Asia, Australia, and Pacific Islands
- In Australia, the Aborigines treat a girl to "love magic". The women teach her of the female powers and the physical changes marking womanhood.
, the type of rice common in Japan in ancient times.
- When a Japanese girl has her first period, the family celebrates by eating red-colored rice and beans (sekihan). The color of blood and the red of Sekihan are not related. All the rice of ancient times of Japan was red. Since rice was precious in ancient Japan (Usually, millet was eaten), it was eaten only at the festival. Sekihan is the tradition of an ancient custom.
- The Ulithi tribe of Micronesia call a girl's menarche kufar; She goes to a menstrual house, where the women bathe her and recite spells. The girl then returns to the menstrual house when her next period comes.
- Some Sri Lankans note the time and day of menarche. An astrologer is contacted, who studies the stars’ alignment at the noted moment, in order to predict the girl's future. Her house is prepared for a ritual bathing, where the girl is scrubbed all over her body by the women of the family; she is then dressed in white. Her family invites relatives and close friends for a ceremony to celebrate the new young woman, during which the girl may receive special gifts and money.

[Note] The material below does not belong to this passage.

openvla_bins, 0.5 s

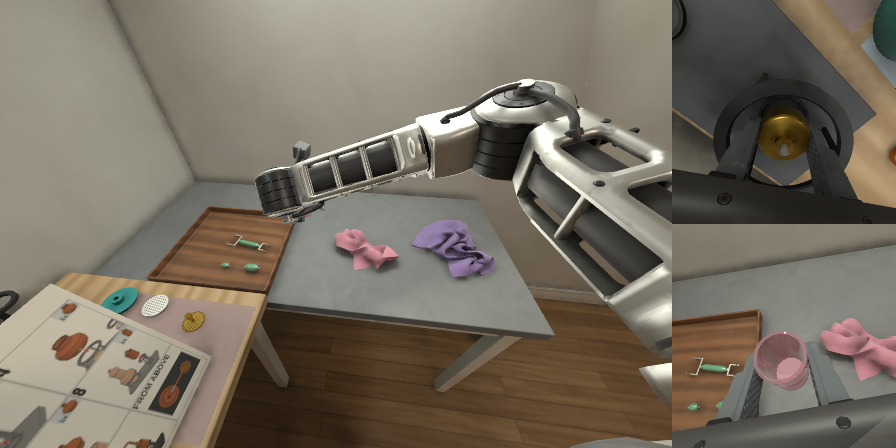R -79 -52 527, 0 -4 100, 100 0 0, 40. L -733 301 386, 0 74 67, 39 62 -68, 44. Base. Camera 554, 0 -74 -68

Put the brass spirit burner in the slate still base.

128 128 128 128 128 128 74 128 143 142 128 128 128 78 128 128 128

- In some remote parts of India, a tribal girl who has reached puberty is given a ceremonial bath, decked with ornate jewels and garments, and the girl's kith and kin are all invited for a ceremony, in which it is announced that the girl has come of age and that celebrations follow.
- In some Indian communities, young women are given a special menarche ceremony called Ruthu Sadangu.
- In Nepal, Kumaris are young girls worshiped as goddesses by Hindus and some Buddhists, at the onset of menarche it is believed the goddess spirit vacates her body and they are returned to ordinary life after a series of rituals.
- The Navajo have a celebration called kinaalda (kinn-all-duh). Girls run footraces to show strength. A cornmeal pudding is made for the tribe to taste. The girls who experience menarche wear special clothes and style their hair like the Navajo goddess "Changing Woman".
- The Nuu-chah-nulth (also known as the Nootka) believe menarche to be a time for a physical strength test; the girl is taken out to sea and left alone. She is to swim back and is cheered upon returning to the shore of the village.
- The Mescalero Apaches consider their menarche celebration the most important. Each year, an 8-day-long ceremony is celebrated in honor of the girls who had menarche. The first four days include feasting and dancing. Boy singers recount the history of the tribe each evening. The other four days are a private celebration during which girls have a private ceremony, reflecting on their passing into womanhood.